Listen, I don’t hate these guys, and I’m not saying they’re evil, but I spent quite a bit of time working in boxing and I know what the basic operational philosophy is. Without trying to sound too purist, the attitude I have found in MMA is one where the ball continues to be moved a little closer to the goal line, so to speak. Well, there’s some “yardage” that is about to be lost. Don’t get me wrong; some of the guys who come into this thing will like the sport and will generally add to the atmosphere. But there are others who have not, and will not, be a friend to the real MMA fan.
A while back, I wrote a piece that appeared on FoxSports.com that focused on the insurgence of mixed martial arts in the hearts and minds, not only of a new, younger audience, but those audiences that already existed for boxing and were “up for grabs,” if you will, not unlike independent voters might be in an election.
In talking to people in preparation for writing the story, even those with a connection to boxing, what I got was a basic sentiment that there was a problem in boxing feeding fans what IT wanted, not what the fans wanted, and that MMA was thus far serving as good counter-programming to the kind of “agendas,” both on the part of the promoters and the powers-that-be, that had a tendency to alienate fans. For example, when discussing the way the UFC operated, Tim Graham, who was then a writer for the Buffalo News, said, “They basically control their product, and they can put on the very best matchups possible and give the fans what they want on a very structured basis.

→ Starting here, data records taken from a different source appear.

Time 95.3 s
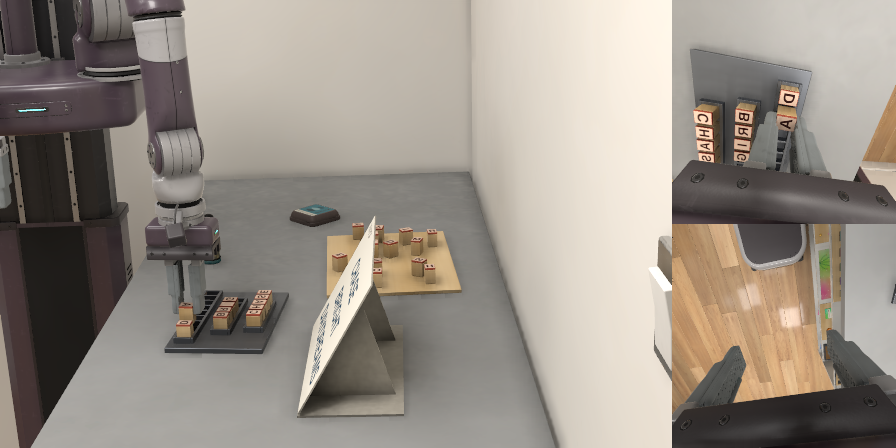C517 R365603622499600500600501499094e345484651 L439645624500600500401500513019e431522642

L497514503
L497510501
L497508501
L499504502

So from a business standpoint, it’s everything boxing isn’t.”
Some time before that, I wrote a story on Boxing Insider about what I diagnosed the main problems with boxing to be. Part of it was the self-absorbed approach of pushing fighters who had no real market value, to the point where the engineering of a record was more important to them than pleasing the audience. In fact, the customer was, in effect, being asked to pay the freight for developing the “commodity.” That resulted in a substandard product that less and less people really wanted to buy, and it went from there.

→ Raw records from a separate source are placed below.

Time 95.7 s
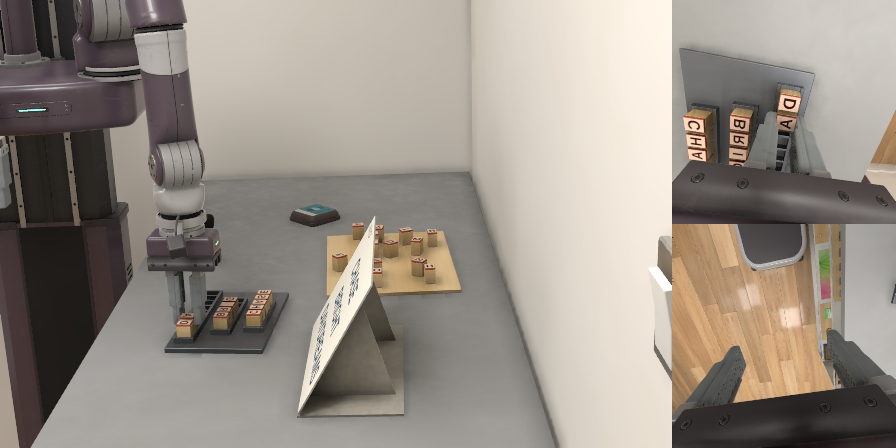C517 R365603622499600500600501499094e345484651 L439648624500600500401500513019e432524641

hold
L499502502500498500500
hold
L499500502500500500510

That’s not the most fan-friendly marketing logic.
The influence of these entities is inevitable, and in fact this has already begun to permeate the MMA industry. No more glaring example exists than the exploitation of the MMA fan with the so-called “phenomenon” of Kevin Ferguson, otherwise known as Kimbo Slice. With the Kimbos of the world, the sport moves in a different direction. And “Kimbo’s Bimbos” – fans who are falling for his “greatness” hook, line and stinker – are the fans who are going to be addressed more and more in the future. They tend to be moved less by great skill and great competition and more by spectacle, even if it is less than legitimate. That means you may be seeing a different product – a lesser product – as time progresses.
I don’t want to pick on Kimbo specifically, but he is in fact the poster child for what my message is about. It’s not so much Slice/Ferguson himself, but the shift in philosophy he represents, that I have a problem with. In the world of boxing, promoters have often been known to deal in illusion. If and when Kimbo gets blown out, presumably by a real fighter, you have to believe the opportunists around him will manufacture another “star” out of whole cloth to take his place.
As things go down that slippery slope, will you be there to slide with it?